Suppressing the Results of the China Study

Top administrators at Cornell attempted to prevent access to Campbell’s findings in numerous ways. First, a university official instructed Cornell’s communication team to stop publicizing Campbell’s work because the university didn’t endorse his views. Then, when Campbell took a year off from teaching his groundbreaking course on vegetarian nutrition, the director canceled the class and the director’s successor refused to reinstate it.

Three days before a scheduled lecture by Campbell and Dr. Esselstyn, the director cancelled their room reservation and the director’s staff refused to reserve another space for the lecture. (The original room remained unused during the time slotted for the lecture.)

These and other interferences confirmed Campbell’s belief that academic freedom is disappearing.

Researchers are the source of the information used by the government, food industries, and medical schools. When researchers aren’t free to pursue ideas that challenge the status quo and push science forward, what chance do the other institutions have of disseminating good information?

Chapter 19: Is History Doomed to Repeat Itself?

Eating a whole foods, plant-based diet isn’t a new idea. Socrates, via Plato, predicted that a society that indulged in the luxury of meat would lead to a society plagued with inflammation and disease. The winning athletes in the ancient Olympics also knew that eating a plant-based diet was the key to good health and performance. So how did we get here, promoting meat’s health benefits and worrying that vegetarians don’t get enough protein?

Despite the detour we’ve taken as a society, there’s reason to believe that we’re slowly returning to a culture that values plant foods.

Reasons for Hope

These reasons provide a summary of the book’s main arguments.

Reason #1: The body of evidence supporting a WFPB diet, from hundreds of rigorous studies, keeps growing.

Reason #2: We have a better understanding of how animal proteins usher carcinogens into cells and increase growth hormone levels, increasing cancer risk.

Reason #3: We have the technology to measure blood sugar, cholesterol, and insulin to better track how a WFPB diet can treat and even reverse Type 2 diabetes.

Reason #4: We have a better understanding of how animal proteins can mimic our own, potentially leading to autoimmune diseases.

Reason #5: We understand the mechanisms behind how animal proteins increase calcium and oxalate in the kidney, leading to kidney stones.

Reason #6: There’s growing evidence that antioxidants in plant foods can prevent vision issues such as cataracts and macular degeneration.

Reason #7: We now know that animal protein makes blood more acidic, which depletes bones of calcium, increasing your risk of osteoporosis.
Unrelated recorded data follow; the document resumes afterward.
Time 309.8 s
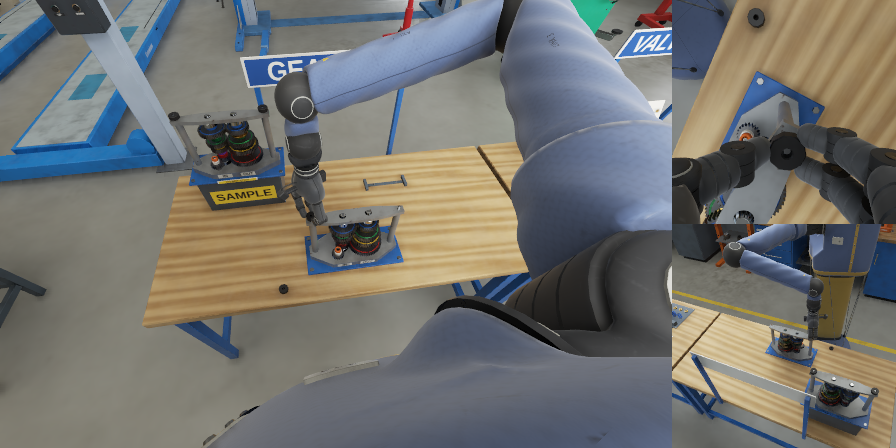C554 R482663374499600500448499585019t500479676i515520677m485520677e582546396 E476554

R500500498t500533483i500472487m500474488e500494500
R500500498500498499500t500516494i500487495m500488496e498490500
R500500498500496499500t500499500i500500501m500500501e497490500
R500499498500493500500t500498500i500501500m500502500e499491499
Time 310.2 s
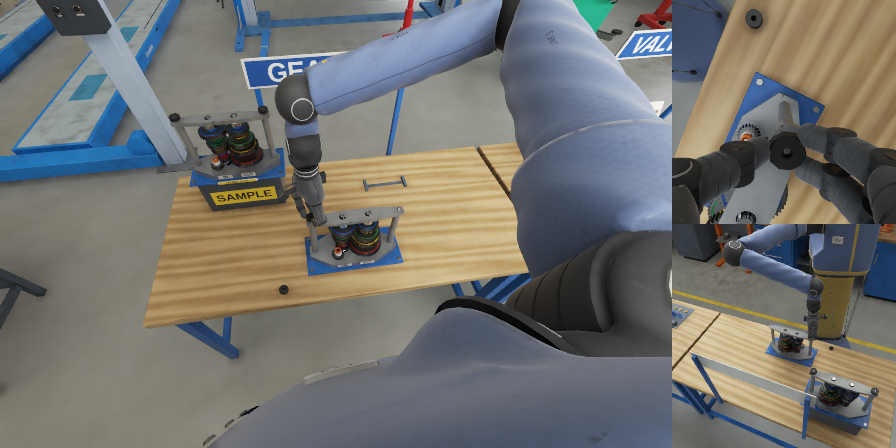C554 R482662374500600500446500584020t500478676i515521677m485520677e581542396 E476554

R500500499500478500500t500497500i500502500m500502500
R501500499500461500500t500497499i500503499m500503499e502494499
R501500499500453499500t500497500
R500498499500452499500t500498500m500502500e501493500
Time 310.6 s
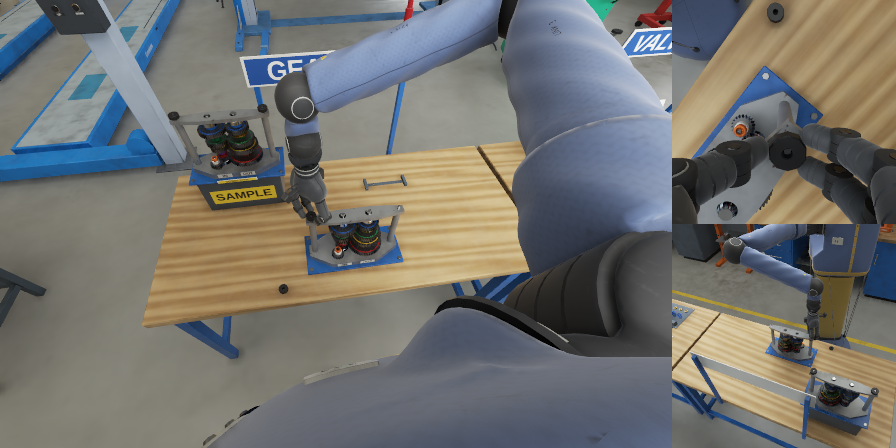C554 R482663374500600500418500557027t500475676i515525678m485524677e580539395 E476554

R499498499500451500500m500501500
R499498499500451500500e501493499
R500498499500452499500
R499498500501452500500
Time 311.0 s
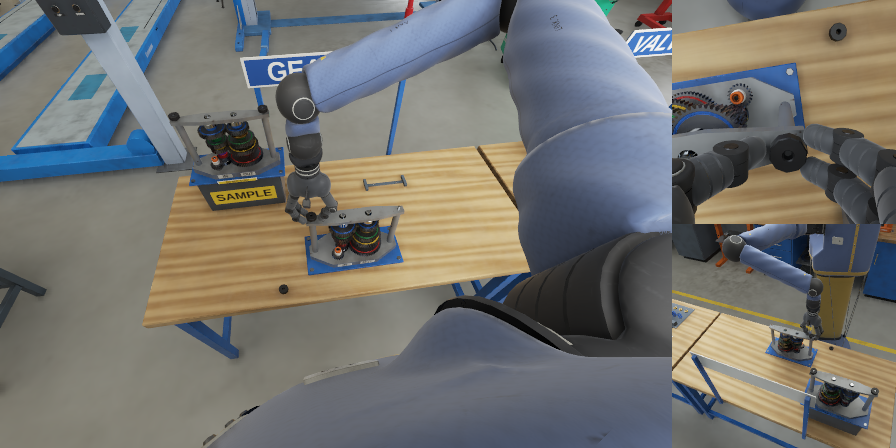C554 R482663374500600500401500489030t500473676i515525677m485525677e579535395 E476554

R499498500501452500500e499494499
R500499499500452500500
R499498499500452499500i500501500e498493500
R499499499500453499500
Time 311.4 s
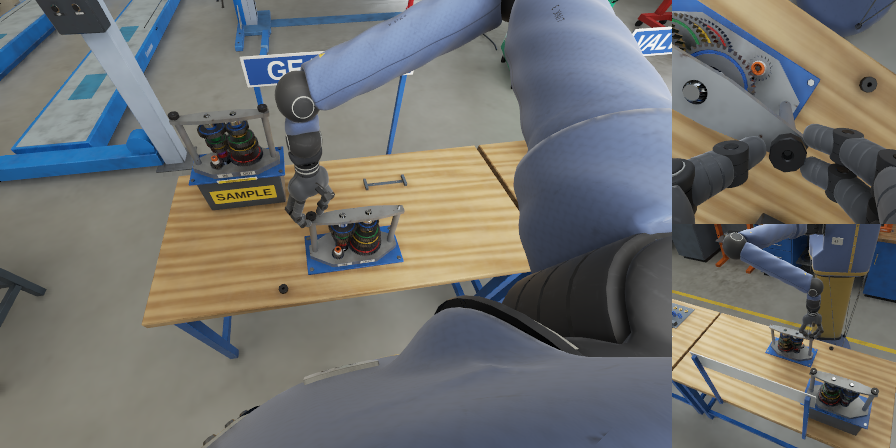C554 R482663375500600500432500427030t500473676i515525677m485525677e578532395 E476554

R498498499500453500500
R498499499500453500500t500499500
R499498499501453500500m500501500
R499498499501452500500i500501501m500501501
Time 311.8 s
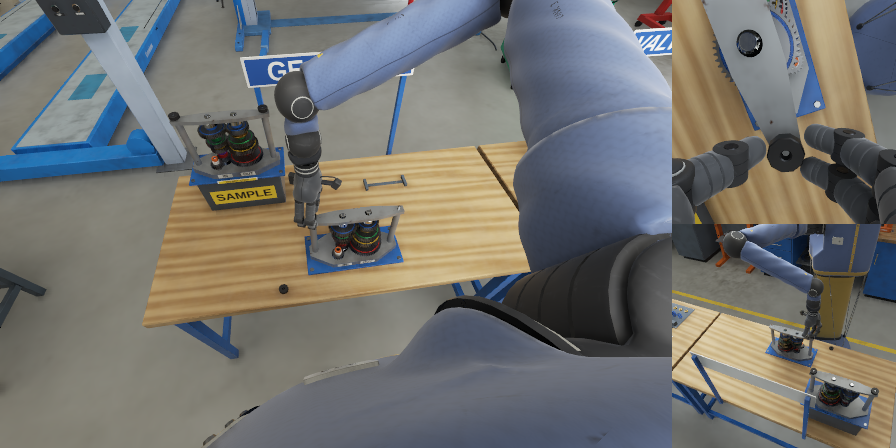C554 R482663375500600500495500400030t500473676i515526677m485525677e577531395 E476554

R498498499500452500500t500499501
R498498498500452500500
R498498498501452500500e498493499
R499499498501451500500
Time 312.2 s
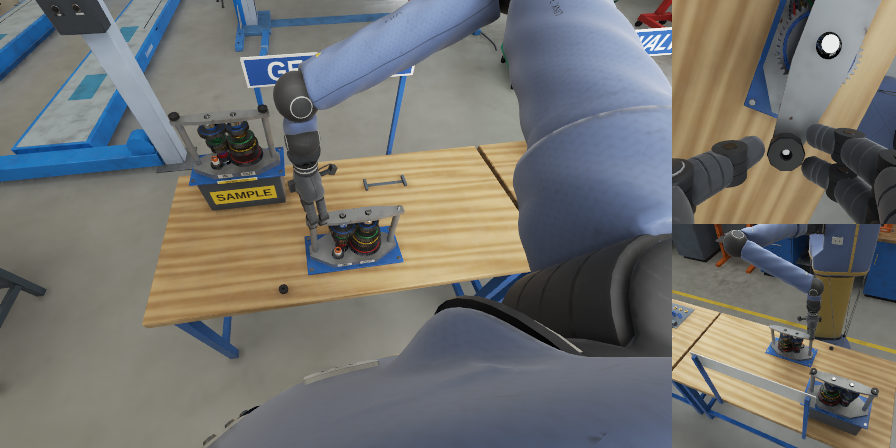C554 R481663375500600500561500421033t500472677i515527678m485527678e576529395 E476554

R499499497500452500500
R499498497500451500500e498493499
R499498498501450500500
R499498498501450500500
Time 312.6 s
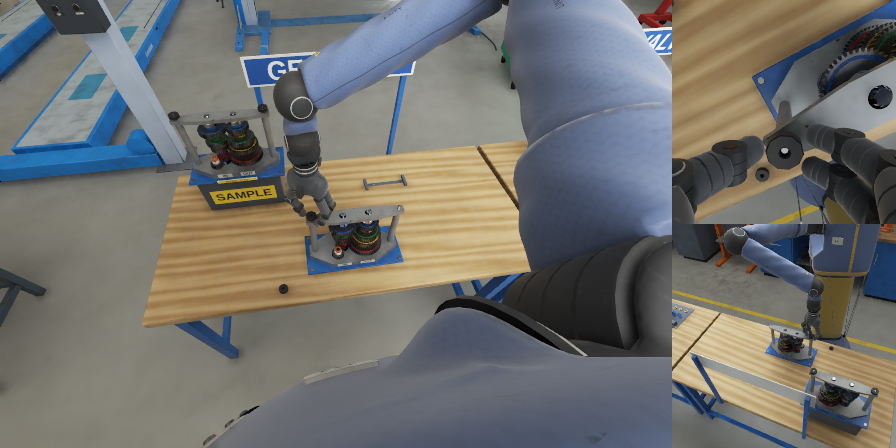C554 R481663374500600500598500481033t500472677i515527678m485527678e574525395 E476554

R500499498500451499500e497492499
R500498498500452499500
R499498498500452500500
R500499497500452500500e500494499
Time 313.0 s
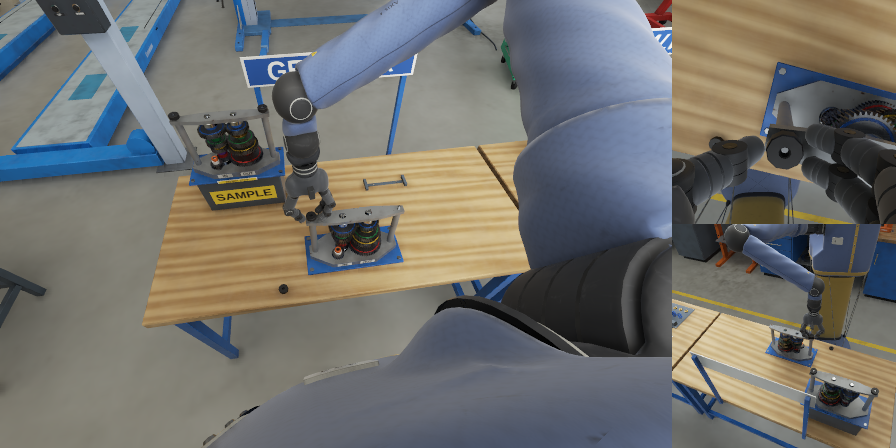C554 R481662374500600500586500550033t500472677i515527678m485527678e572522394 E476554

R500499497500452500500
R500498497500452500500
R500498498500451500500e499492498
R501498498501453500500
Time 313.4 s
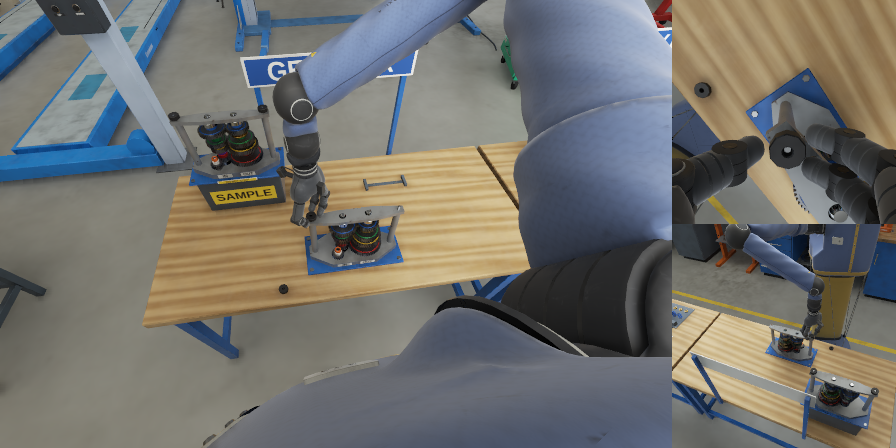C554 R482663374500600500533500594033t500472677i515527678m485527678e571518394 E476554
Reason #8: Literacy rates throughout the world are higher than ever. This means more people can access health information and apply it to their diets.

Reason #9: Vegetarianism is less taboo than 20 or 30 years ago, and vegetarian restaurants are popping up all over the country, even beyond big cities. Also, many “traditional” restaurants now include plant-based offerings.

Reason #10: The medical community is slowly becoming more receptive to getting training in nutrition. In recent years, Campbell has given about 200 lectures at medical schools and conferences.

Making dietary changes, especially ones so counter to how our culture tells us to eat, is hard. But as the public becomes aware of how the food and drug industry influences what lands on our plates and as doctors come to view food as a valid treatment option, these changes will feel not only natural but obvious. We may be able to remain an affluent country while defeating our diseases of affluence.

Exercise: Your Health Beliefs (Part III)

Reflect on how your ideas about what makes food healthy and unhealthy have changed over the course of learning about the China Study and other research on animal foods.